To Stanford’s credit, they seem to play this game a little less than other schools. (Again, Caltech is the outlier.) In particular, other top schools seem to use the waitlist more than Stanford. There has been a discussion of what the yield rate is with kids offered from the waitlist. I don’t think you will ever see this data, although you can rest assured that all of the admissions offices have them. My guess is that the yield is close to 100%. An admissions office first calls the guidance counselor and says, “Harvard calling. We are thinking about offering Sally admissions off the waitlist. Do you think she would be interested?” If Sally has moved on, say to Yale, the counselor is likely to say no (although in that case why is Sally even on the waitlist). More likely she will say, “Sally really wants to attend Harvard.” She has probably told Sally to write a note to the Harvard admissions staff to that effect. Hence, for a variety of reasons, the yield rate is likely to be very high among those coming off the waitlist. I would not be surprised if some years it was 100%.
It looks like Stanford took 51 off of the waitlist this year. Harvard with a slightly smaller class took 75 off the waitlist. (In prior years, Stanford took no one off the waitlist while Harvard took many.) On the margin, that makes Stanford yield rate even more impressive.

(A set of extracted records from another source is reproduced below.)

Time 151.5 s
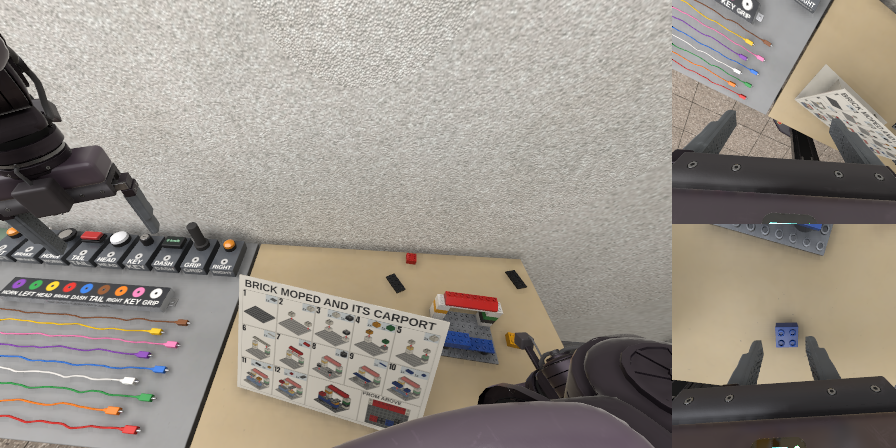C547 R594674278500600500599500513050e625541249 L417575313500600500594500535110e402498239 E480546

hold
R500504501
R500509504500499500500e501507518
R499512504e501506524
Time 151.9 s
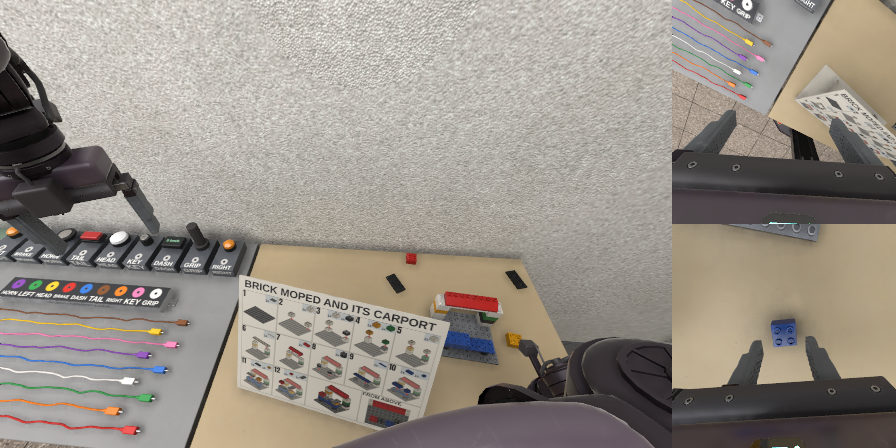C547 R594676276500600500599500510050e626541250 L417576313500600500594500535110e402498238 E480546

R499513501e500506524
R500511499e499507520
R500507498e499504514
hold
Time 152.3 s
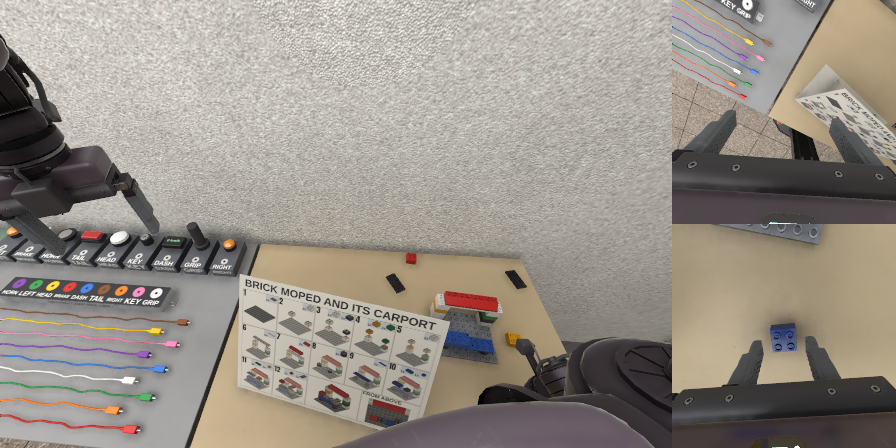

“An admissions office first calls the guidance counselor and says, “Harvard calling. We are thinking about offering Sally admissions off the waitlist. Do you think she would be interested?” If Sally has moved on, say to Yale, the counselor is likely to say no (although in that case why is Sally even on the waitlist)”
Lol! Guidance counselors with a couple of hundred kids assigned to them, who are dealing with truancy, kids in crisis, etc don’t even remotely have the bandwidth to even know that Sally applied to Harvard and Yale, much less know which one she prefers. But go ahead, pretend that most GCs in this country have the luxury.